BRIAN SOZZI: A lot of big names on Wall Street, Spencer, lost a lot of money during this frenzy. How are they feeling right now?

SPENCER JAKAB: Well, they felt pretty stupid at the time. And if you look back, everything's obvious in hindsight. You look at what was going on. I go back several months before the events and look at what was going on on the message boards, and it was spelled out. So there were some sophisticated people on these boards who said we're going to create a short squeeze. This is how you do it. These are the options you need to buy to have the maximum bang for the buck. These are the people who are most exposed.

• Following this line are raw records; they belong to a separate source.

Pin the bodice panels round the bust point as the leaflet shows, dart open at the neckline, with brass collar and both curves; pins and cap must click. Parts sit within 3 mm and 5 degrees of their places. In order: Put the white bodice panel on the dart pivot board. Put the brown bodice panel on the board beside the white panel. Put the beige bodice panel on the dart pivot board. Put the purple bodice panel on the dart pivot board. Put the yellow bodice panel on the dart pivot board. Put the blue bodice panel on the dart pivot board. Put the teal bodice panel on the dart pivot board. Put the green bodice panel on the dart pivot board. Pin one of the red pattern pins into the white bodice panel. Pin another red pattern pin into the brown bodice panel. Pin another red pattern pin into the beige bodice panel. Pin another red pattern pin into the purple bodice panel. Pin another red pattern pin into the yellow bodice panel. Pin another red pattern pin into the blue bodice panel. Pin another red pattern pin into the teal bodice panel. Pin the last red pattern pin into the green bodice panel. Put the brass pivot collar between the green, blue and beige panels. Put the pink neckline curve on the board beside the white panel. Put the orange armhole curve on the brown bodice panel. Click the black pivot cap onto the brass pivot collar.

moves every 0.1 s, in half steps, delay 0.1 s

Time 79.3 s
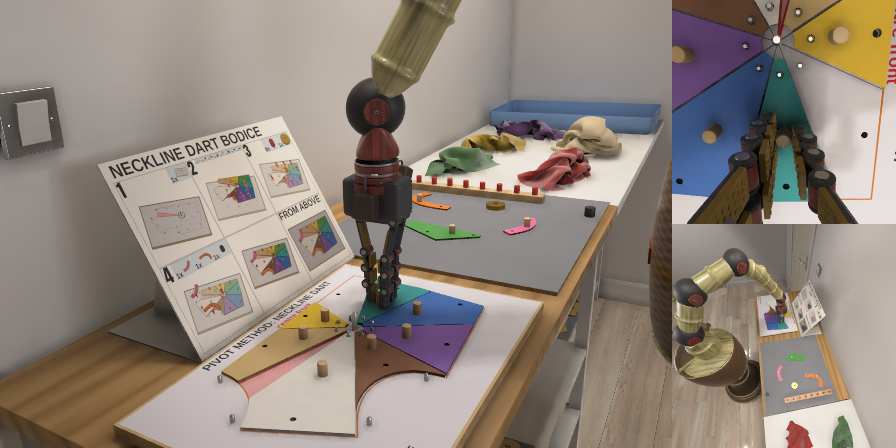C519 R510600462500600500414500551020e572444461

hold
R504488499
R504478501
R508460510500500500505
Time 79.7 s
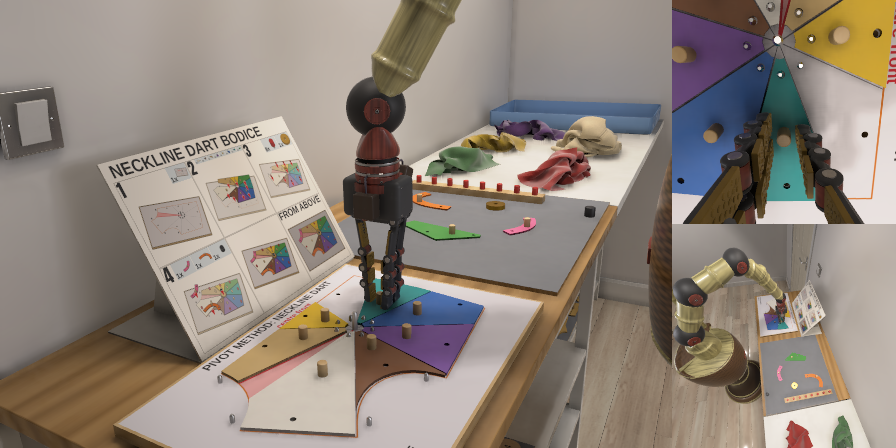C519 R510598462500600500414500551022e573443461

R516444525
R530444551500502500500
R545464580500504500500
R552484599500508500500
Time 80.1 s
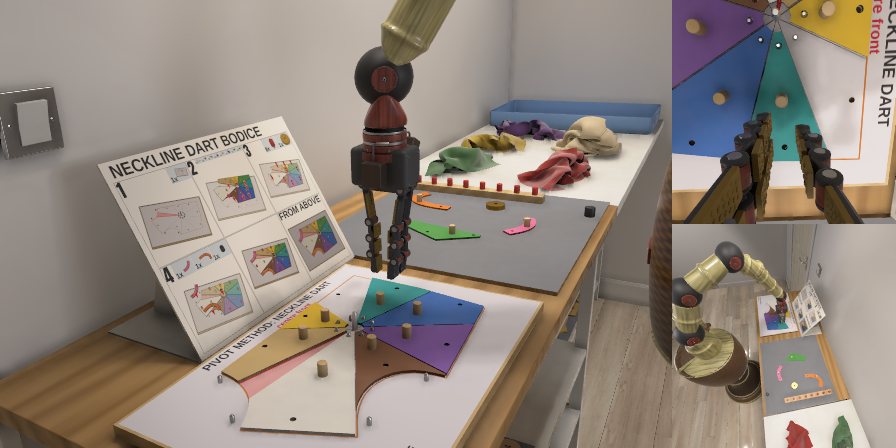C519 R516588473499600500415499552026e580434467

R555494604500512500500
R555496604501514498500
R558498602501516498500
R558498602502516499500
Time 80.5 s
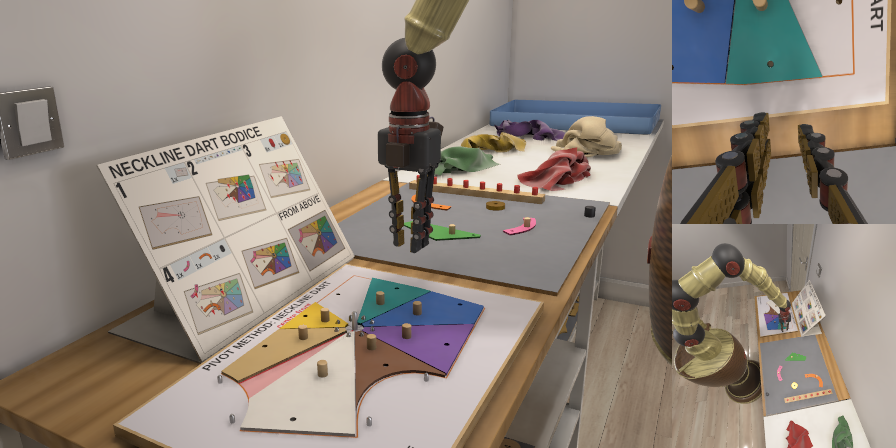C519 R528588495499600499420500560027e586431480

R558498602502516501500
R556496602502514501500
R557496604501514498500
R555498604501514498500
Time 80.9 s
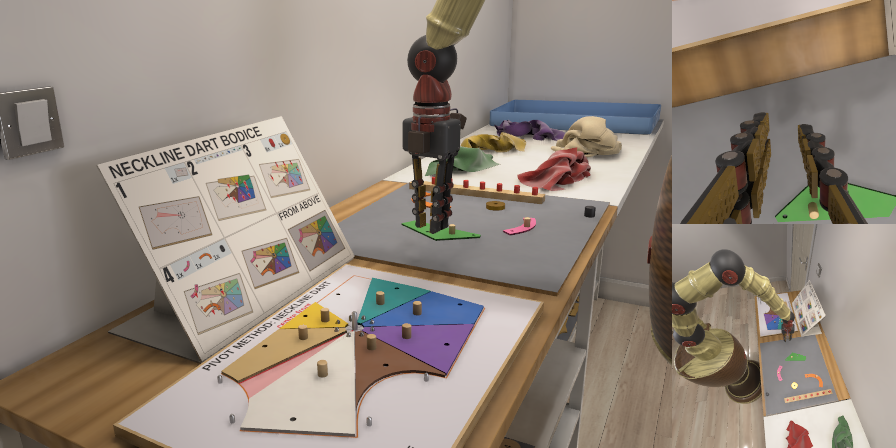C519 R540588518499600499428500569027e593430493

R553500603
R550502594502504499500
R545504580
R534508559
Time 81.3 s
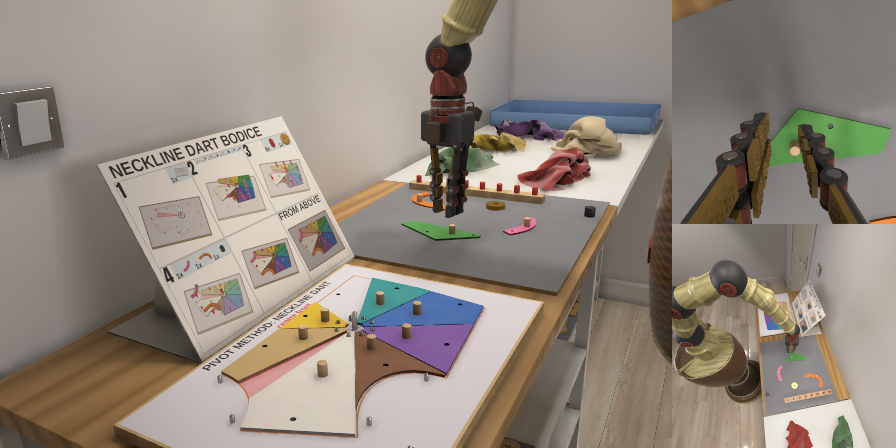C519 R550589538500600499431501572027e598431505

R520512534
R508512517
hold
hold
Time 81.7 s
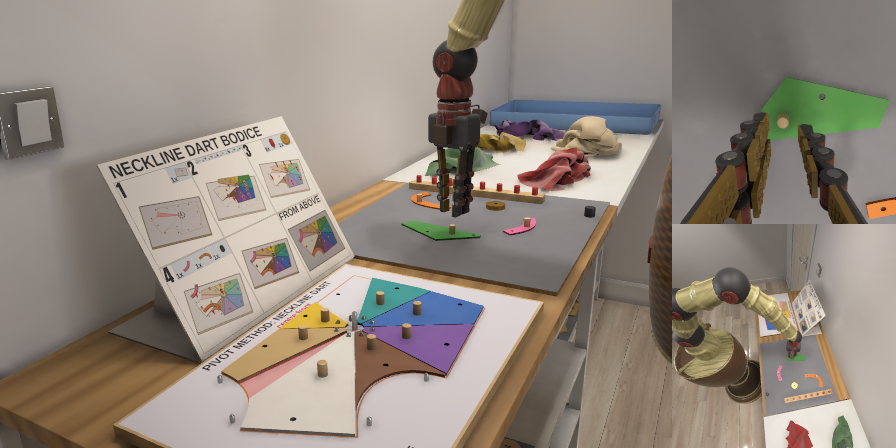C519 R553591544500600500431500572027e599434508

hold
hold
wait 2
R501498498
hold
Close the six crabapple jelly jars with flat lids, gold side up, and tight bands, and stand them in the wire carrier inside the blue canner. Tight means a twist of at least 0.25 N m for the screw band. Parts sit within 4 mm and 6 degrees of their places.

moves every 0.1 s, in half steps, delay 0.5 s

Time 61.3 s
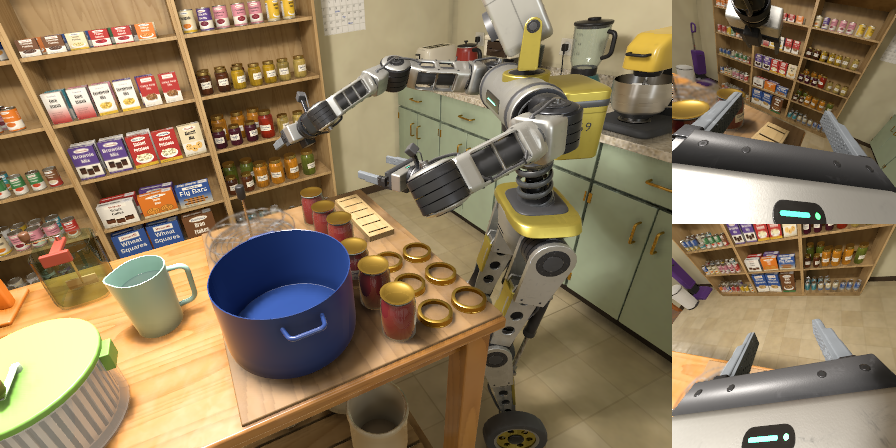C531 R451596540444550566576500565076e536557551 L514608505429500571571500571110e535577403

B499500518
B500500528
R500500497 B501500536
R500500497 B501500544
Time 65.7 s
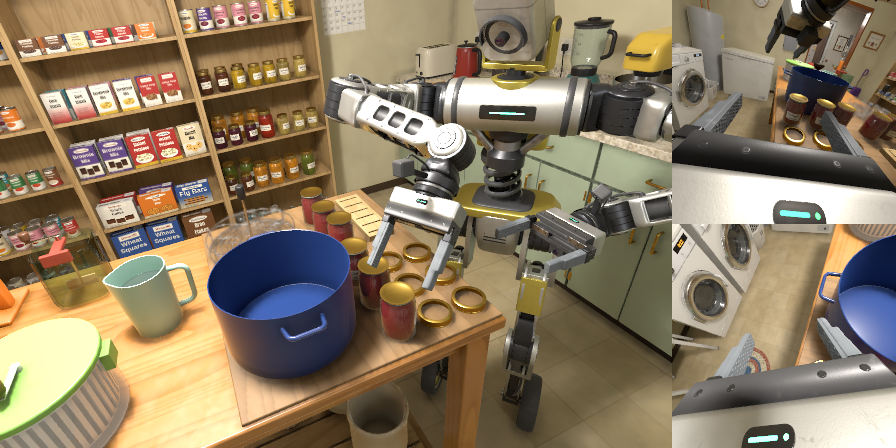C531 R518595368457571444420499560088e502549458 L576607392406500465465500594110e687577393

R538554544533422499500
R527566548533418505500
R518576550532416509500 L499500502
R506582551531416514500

And so people like Gabe Plotkin, whose Melvin Capital lost $6 billion-- and he certainly wasn't the only one to take big losses-- it's just a case of hubris. They weren't reading these message boards, or if they were, they weren't taking them seriously. And they never imagined that this could happen. This was something that was completely beyond-- if you're short a stock and then some other company comes in and buys it or the company cures cancer or whatever, then you're going to lose money, and you're going to lick your wounds, because that's what happens. But you never imagine a stock going from $2.17 to $483 because a bunch of people got excited about it on a message board and nothing fundamentally changed with the company. So that was something they just didn't see coming, but they're prepared today.

JULIE HYMAN: Well, in the meantime, perhaps the apes should pick up the book and figure out maybe what they should be doing differently or not doing differently going forward. Spencer Jakab, "Heard on the Street" column editor and columnist and author of "The Revolution That Wasn't." Thanks so much. Appreciate it.